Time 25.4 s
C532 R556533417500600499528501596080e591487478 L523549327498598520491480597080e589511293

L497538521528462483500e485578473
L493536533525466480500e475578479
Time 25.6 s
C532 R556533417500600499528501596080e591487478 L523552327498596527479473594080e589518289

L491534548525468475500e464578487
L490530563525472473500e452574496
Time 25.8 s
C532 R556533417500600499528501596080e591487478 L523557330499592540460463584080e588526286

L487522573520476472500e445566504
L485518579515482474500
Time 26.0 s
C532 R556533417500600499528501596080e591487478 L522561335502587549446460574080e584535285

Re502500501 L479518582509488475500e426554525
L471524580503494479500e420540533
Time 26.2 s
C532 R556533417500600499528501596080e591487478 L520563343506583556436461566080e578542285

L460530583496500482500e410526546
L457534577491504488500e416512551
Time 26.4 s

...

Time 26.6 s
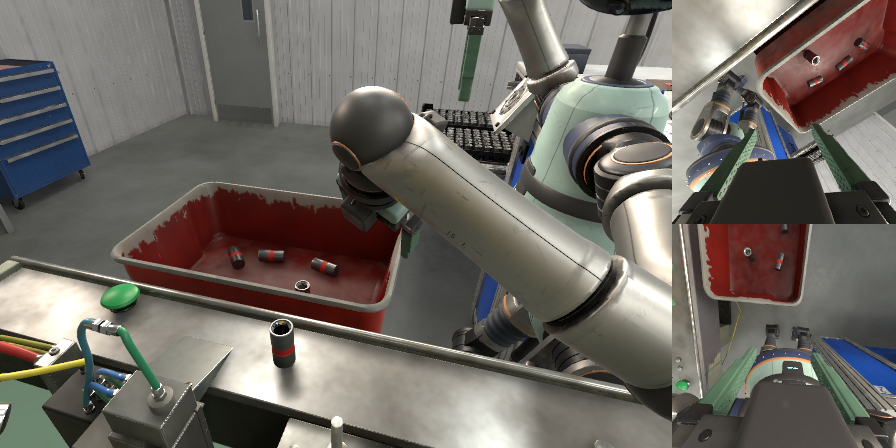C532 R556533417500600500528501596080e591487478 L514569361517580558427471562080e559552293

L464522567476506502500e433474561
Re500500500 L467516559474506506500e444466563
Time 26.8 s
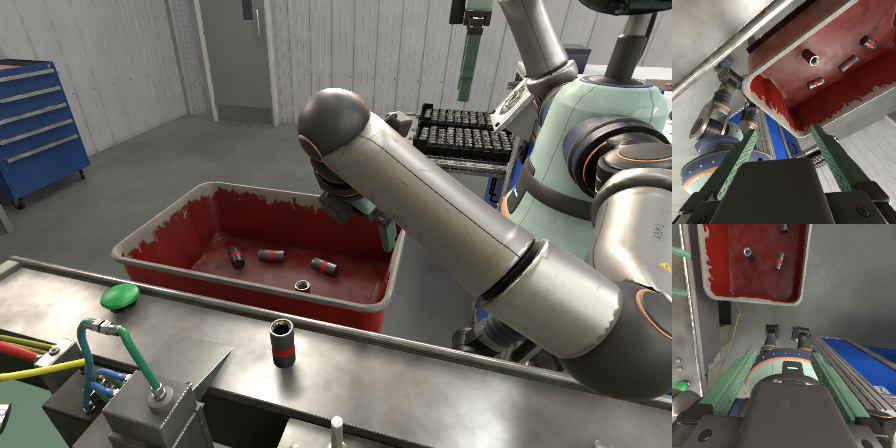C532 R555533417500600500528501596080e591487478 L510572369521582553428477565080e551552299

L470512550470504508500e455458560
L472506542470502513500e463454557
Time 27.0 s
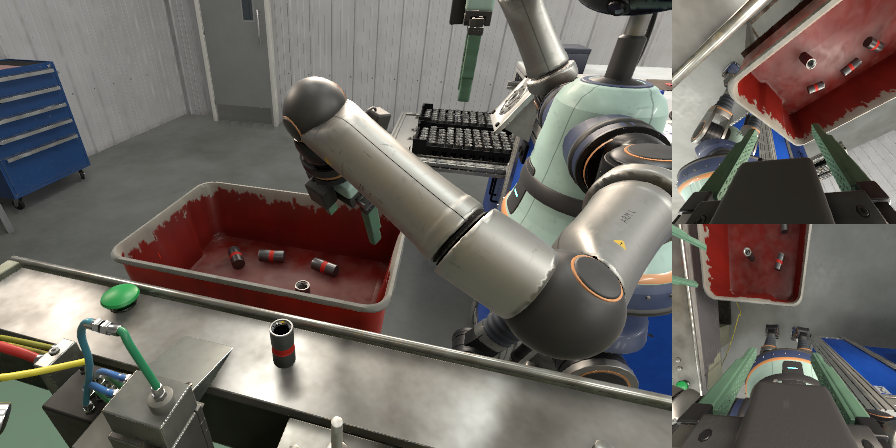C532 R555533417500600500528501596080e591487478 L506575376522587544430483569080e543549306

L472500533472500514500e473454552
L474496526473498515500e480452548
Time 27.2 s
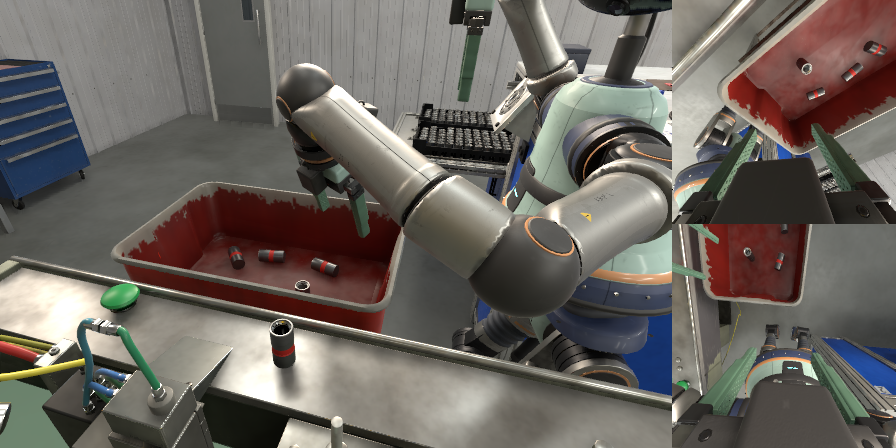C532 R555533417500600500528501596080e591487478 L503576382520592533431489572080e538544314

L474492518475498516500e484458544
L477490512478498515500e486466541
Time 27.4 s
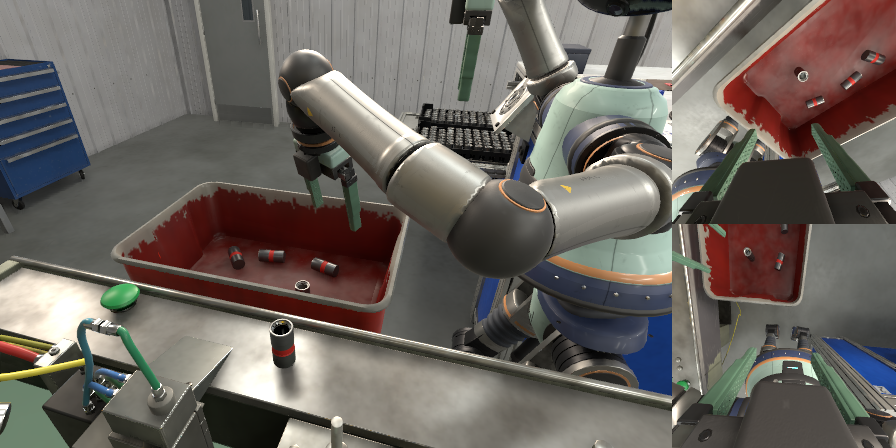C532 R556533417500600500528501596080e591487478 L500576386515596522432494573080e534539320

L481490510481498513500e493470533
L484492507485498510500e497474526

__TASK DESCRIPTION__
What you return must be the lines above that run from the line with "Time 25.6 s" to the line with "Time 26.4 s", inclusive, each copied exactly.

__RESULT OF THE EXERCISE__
Time 25.6 s
C532 R556533417500600499528501596080e591487478 L523552327498596527479473594080e589518289

L491534548525468475500e464578487
L490530563525472473500e452574496
Time 25.8 s
C532 R556533417500600499528501596080e591487478 L523557330499592540460463584080e588526286

L487522573520476472500e445566504
L485518579515482474500
Time 26.0 s
C532 R556533417500600499528501596080e591487478 L522561335502587549446460574080e584535285

Re502500501 L479518582509488475500e426554525
L471524580503494479500e420540533
Time 26.2 s
C532 R556533417500600499528501596080e591487478 L520563343506583556436461566080e578542285

L460530583496500482500e410526546
L457534577491504488500e416512551
Time 26.4 s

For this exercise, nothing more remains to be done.